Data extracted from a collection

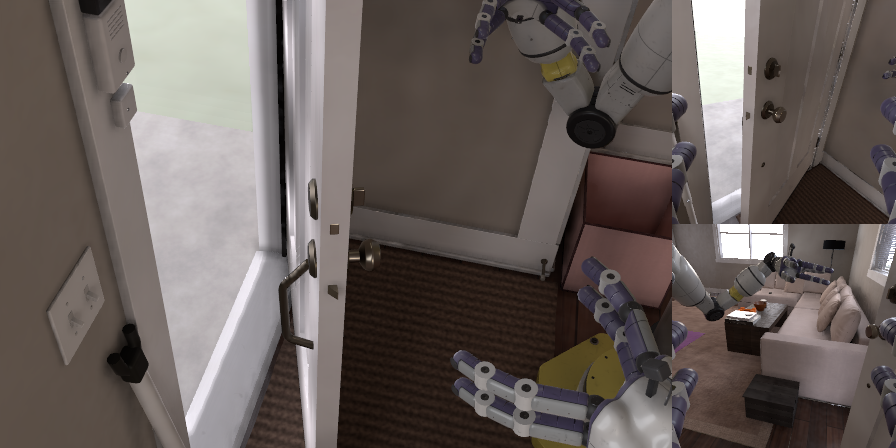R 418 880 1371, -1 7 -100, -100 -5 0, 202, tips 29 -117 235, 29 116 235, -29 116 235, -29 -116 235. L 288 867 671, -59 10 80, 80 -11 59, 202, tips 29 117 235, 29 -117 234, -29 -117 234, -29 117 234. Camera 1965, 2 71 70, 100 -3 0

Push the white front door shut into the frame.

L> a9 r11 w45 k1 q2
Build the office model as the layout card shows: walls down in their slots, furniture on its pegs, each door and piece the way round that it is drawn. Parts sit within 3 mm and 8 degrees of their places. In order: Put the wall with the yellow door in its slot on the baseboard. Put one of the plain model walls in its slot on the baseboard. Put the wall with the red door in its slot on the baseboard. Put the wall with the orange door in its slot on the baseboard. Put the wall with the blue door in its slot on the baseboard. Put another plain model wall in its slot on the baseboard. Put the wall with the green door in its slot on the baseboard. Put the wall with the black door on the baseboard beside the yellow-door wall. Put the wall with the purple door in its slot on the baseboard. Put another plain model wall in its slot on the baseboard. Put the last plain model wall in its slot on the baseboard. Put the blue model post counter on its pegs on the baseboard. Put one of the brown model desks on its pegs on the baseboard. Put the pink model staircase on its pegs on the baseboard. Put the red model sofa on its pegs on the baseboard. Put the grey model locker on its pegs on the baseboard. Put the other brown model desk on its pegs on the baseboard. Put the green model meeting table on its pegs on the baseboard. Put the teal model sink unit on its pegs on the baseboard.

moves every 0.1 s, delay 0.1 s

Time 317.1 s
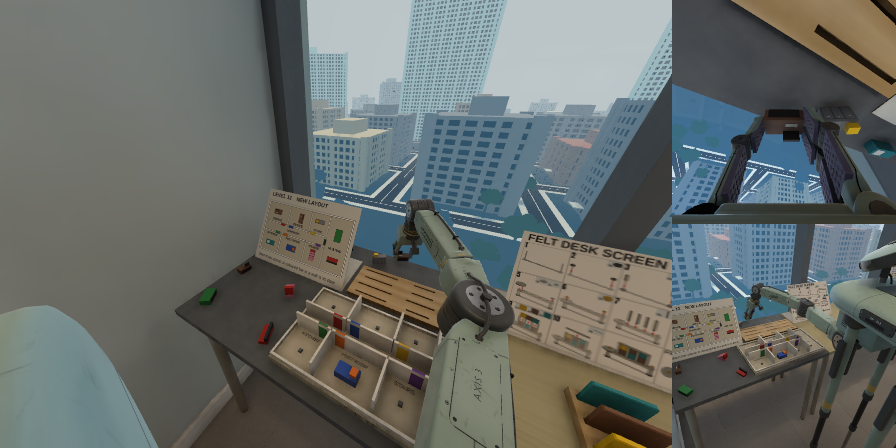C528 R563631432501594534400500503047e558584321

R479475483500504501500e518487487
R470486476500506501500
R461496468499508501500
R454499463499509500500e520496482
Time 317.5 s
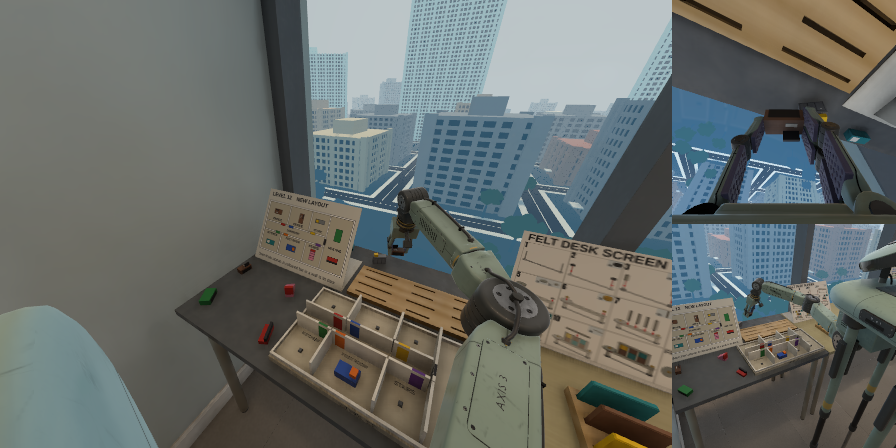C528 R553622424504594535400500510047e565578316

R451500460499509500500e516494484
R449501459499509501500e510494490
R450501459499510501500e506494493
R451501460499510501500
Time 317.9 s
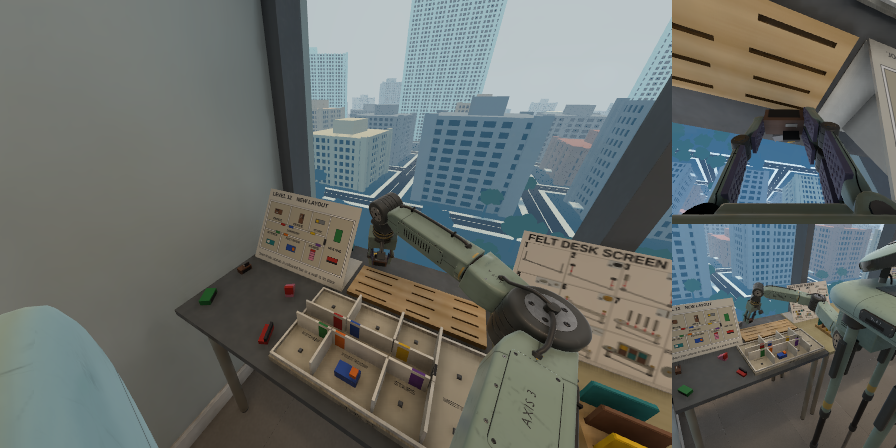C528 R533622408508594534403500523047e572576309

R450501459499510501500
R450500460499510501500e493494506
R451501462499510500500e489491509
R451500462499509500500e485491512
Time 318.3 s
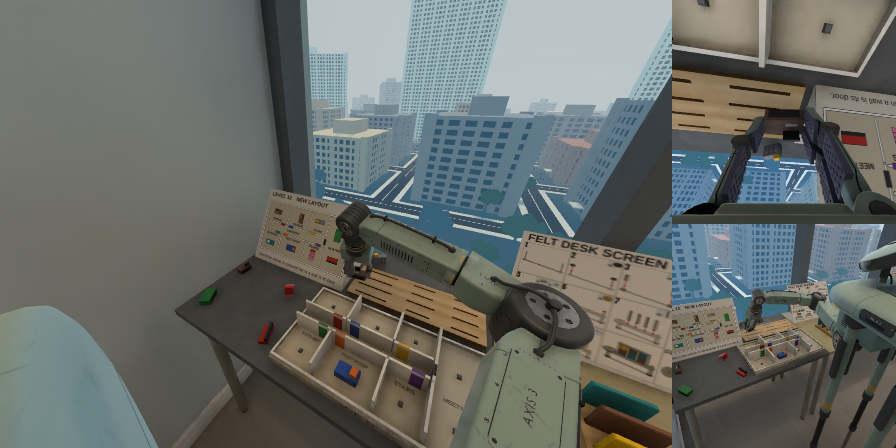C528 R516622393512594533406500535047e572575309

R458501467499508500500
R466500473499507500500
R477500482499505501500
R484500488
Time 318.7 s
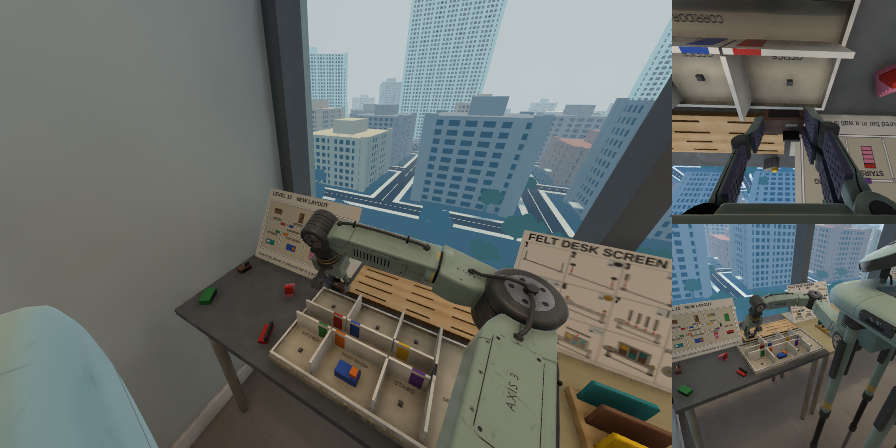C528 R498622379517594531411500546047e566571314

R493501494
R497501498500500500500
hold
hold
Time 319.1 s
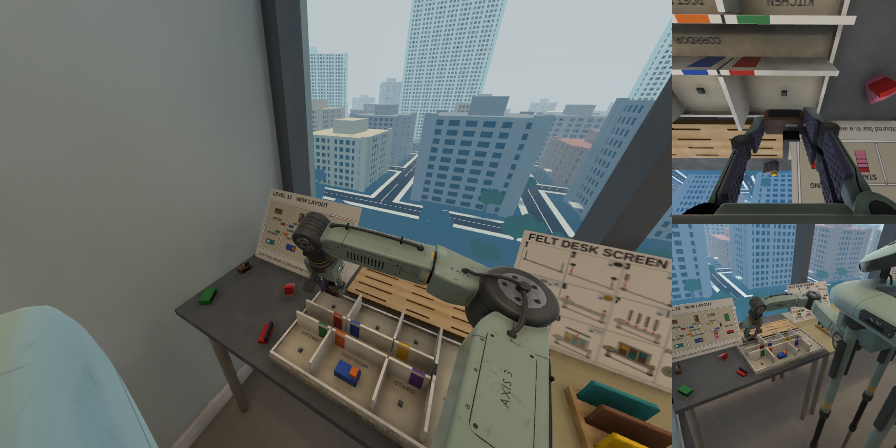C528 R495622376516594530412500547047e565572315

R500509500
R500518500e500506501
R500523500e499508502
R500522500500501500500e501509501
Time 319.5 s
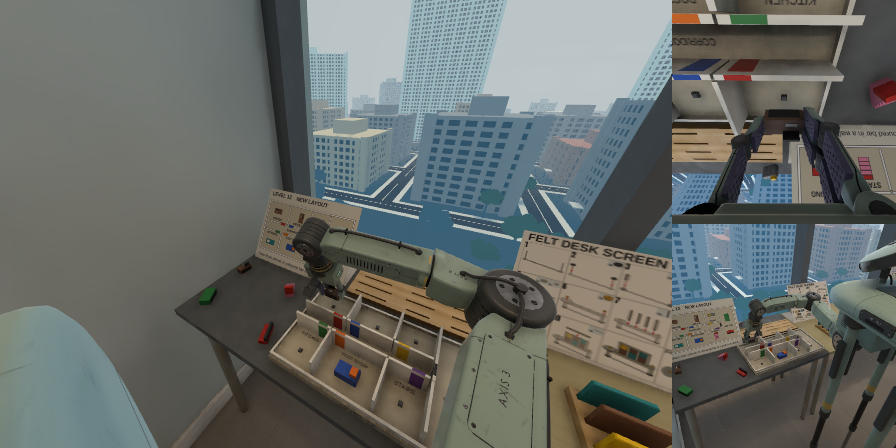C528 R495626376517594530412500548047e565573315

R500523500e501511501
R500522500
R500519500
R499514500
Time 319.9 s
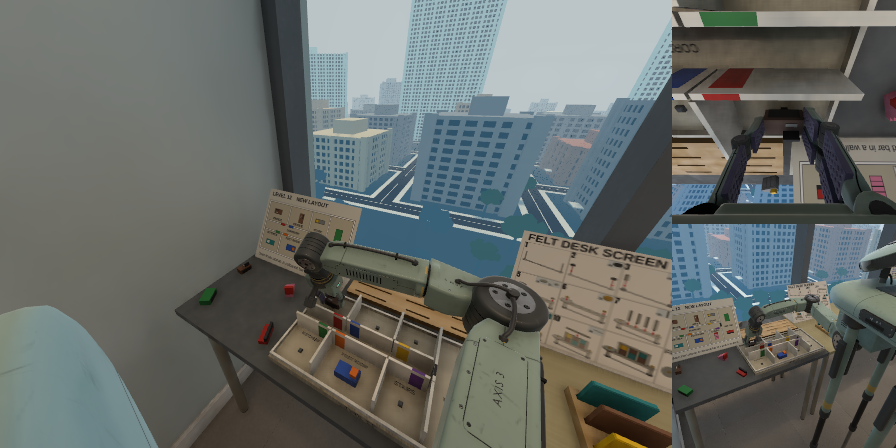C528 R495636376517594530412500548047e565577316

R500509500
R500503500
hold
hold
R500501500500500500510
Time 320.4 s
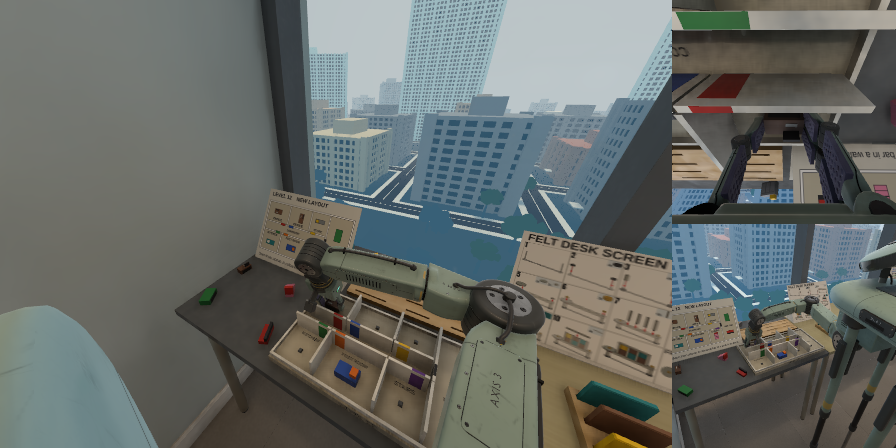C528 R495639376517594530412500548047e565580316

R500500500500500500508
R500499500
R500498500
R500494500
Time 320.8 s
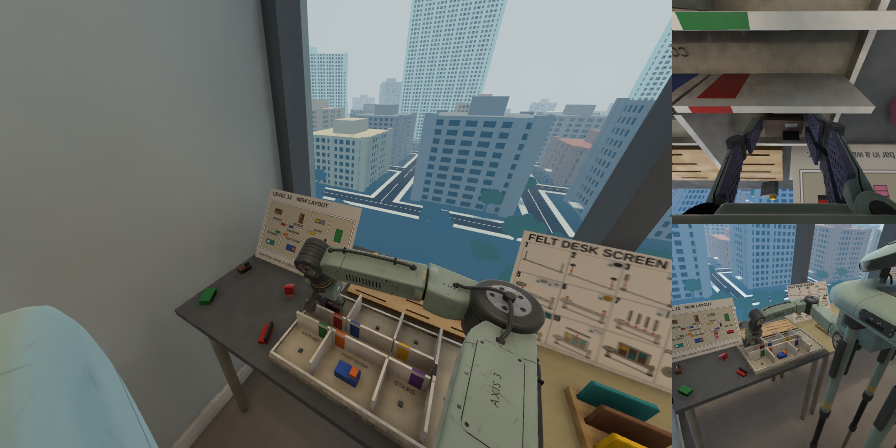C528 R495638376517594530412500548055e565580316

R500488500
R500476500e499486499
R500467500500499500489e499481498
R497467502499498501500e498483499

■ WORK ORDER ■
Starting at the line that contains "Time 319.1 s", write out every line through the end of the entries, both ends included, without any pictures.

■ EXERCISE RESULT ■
Time 319.1 s
C528 R495622376516594530412500547047e565572315

R500509500
R500518500e500506501
R500523500e499508502
R500522500500501500500e501509501
Time 319.5 s
C528 R495626376517594530412500548047e565573315

R500523500e501511501
R500522500
R500519500
R499514500
Time 319.9 s
C528 R495636376517594530412500548047e565577316

R500509500
R500503500
hold
hold
R500501500500500500510
Time 320.4 s
C528 R495639376517594530412500548047e565580316

R500500500500500500508
R500499500
R500498500
R500494500
Time 320.8 s
C528 R495638376517594530412500548055e565580316

R500488500
R500476500e499486499
R500467500500499500489e499481498
R497467502499498501500e498483499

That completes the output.